Force Generation and Biomechanics

Length-Tension Relationship

Force generation depends critically on sarcomere length due to actin-myosin filament overlap:

Zones of the Length-Tension Curve:

  1. Over-Stretched Position (sarcomere length greater than 3.6 micrometers)

    • Minimal actin-myosin overlap
    • Few cross-bridges can form
    • Force production reduced to 0-20% maximum
    • Clinical example: over-lengthened muscle after nerve palsy
  2. Descending Limb (3.6-2.5 micrometers)

    • Progressive increase in filament overlap
    • Linear relationship between length and force
    • Each 0.1 micrometer decrease adds approximately 10% more cross-bridges
    • Passive elastic elements contribute minimal force
  3. Plateau Region (2.5-2.0 micrometers)

    • Optimal actin-myosin overlap throughout entire thick filament
    • Maximum active force generation (100%)
    • Corresponds to resting muscle length in situ
    • Most stable operating range for physiological function
  4. Ascending Limb (2.0-1.5 micrometers)
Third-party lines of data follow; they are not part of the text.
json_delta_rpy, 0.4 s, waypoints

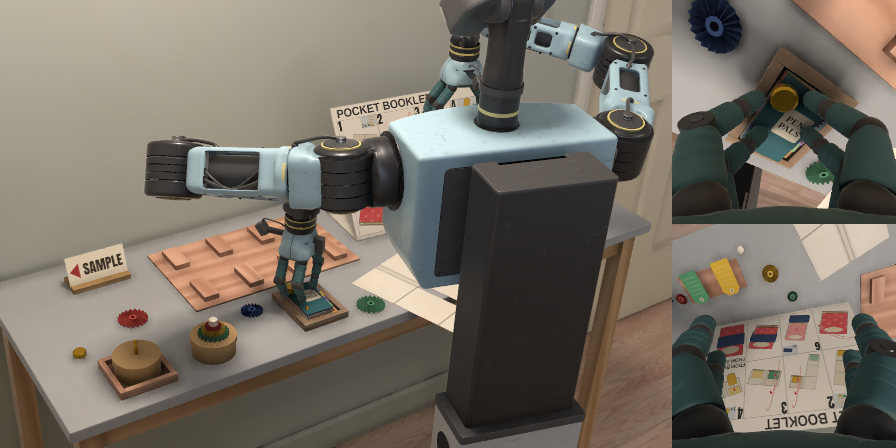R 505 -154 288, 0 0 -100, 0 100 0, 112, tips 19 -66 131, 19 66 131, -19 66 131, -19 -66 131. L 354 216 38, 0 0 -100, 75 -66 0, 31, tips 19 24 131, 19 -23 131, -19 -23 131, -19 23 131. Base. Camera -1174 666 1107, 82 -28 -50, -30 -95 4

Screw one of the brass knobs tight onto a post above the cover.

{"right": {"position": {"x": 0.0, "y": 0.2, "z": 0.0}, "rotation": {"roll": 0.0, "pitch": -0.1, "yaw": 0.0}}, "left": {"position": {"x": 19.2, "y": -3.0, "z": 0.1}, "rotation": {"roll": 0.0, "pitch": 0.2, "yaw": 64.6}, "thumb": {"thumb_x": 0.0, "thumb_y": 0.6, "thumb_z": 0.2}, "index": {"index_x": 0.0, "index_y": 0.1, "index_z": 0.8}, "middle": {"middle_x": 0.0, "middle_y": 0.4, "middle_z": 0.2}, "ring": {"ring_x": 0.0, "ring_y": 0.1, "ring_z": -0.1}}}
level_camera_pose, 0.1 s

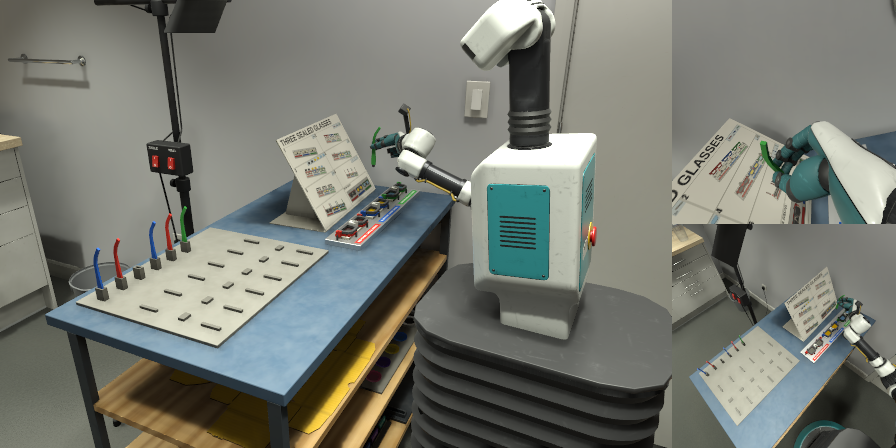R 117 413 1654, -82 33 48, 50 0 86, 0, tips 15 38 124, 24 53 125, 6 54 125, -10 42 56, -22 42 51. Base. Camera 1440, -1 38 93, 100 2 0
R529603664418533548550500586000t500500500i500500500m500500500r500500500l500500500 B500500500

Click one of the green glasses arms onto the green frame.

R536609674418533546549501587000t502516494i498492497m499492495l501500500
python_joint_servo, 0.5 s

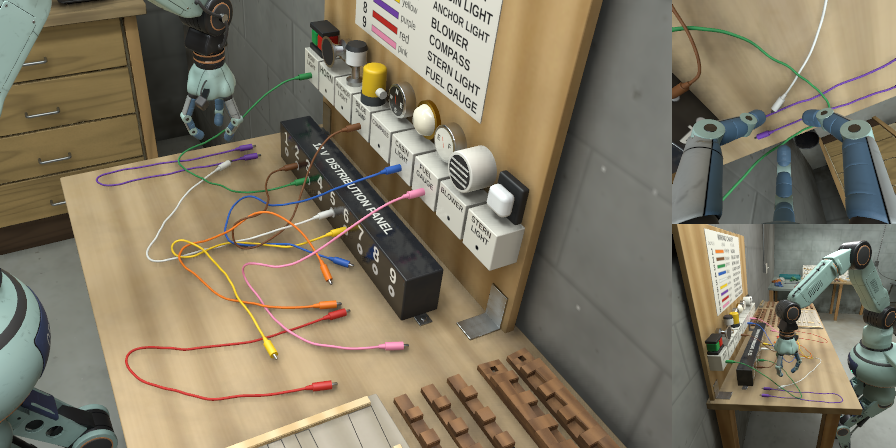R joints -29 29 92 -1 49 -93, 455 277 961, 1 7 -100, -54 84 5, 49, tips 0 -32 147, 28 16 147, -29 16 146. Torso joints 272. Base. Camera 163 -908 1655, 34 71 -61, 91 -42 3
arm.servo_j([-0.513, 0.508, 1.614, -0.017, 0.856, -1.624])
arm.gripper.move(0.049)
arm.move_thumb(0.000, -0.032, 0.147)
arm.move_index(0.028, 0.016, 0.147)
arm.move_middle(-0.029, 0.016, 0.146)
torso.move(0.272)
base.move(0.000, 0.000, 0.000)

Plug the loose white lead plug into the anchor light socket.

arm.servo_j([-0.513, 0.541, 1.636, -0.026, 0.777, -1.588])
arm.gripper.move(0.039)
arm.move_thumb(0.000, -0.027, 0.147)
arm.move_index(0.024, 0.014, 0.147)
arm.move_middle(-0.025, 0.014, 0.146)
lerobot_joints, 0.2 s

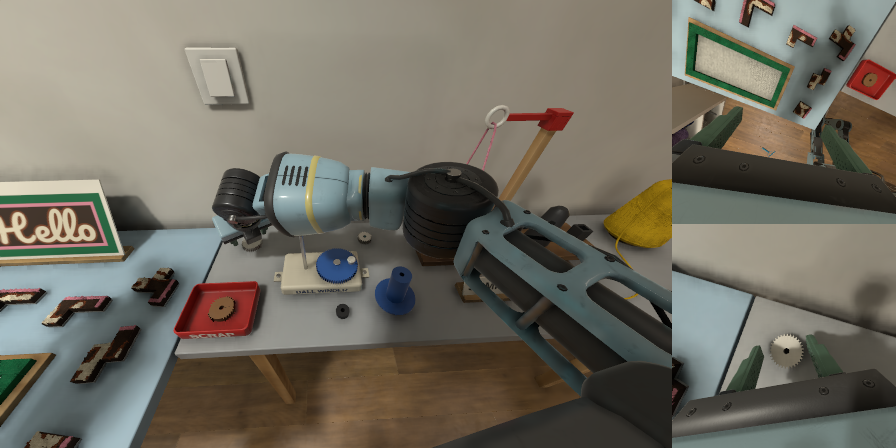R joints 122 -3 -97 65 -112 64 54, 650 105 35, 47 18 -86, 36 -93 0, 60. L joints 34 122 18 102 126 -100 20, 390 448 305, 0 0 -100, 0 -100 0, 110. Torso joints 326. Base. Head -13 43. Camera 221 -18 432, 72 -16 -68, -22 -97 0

    • Actin filaments begin overlapping from opposite ends
    • Interference reduces available binding sites
    • Thick filament compression against Z-lines
    • Force decreases to 60-70% at 1.5 micrometers
  5. Extreme Shortening (less than 1.5 micrometers)

    • Severe actin overlap and structural distortion
    • Force production drops below 50%
    • Rarely achieved in vivo except in specialized muscles

Passive Tension Component:

  • At lengths beyond resting, elastic elements (titin, connective tissue) generate passive force
  • Titin: giant protein (3-4 MDa) spanning from Z-line to M-line
  • Acts as molecular spring resisting over-stretch
  • Total force = active (cross-bridges) plus passive (elastic) components

Clinical Applications:

  • Joint immobilization in shortened position: sarcomeres adapt by reducing number in series
  • Results in shortened optimal length and contracture formation
  • Immobilization in lengthened position: sarcomeres added in series
  • Tendon transfers: muscle set to appropriate tension intraoperatively for optimal length-tension
  • Achilles tendon lengthening: must preserve sufficient overlap for push-off strength

Force-Velocity Relationship

Shortening velocity inversely relates to force production:

Concentric Contractions (Muscle Shortening):

  • Maximum velocity (Vmax) occurs at zero load
  • Type I fibers: Vmax = 4-5 fiber lengths/second
  • Type IIx fibers: Vmax = 15-20 fiber lengths/second
  • As load increases, velocity decreases hyperbolically
  • At maximum isometric force, velocity = 0
  • Power (force times velocity) peaks at approximately 30% Vmax and 30% maximum force

Isometric Contractions:

  • Velocity = 0, force determined by activation level and length
  • Reference point for force-velocity curve
  • Maximum tetanic force defined as F0 (100%)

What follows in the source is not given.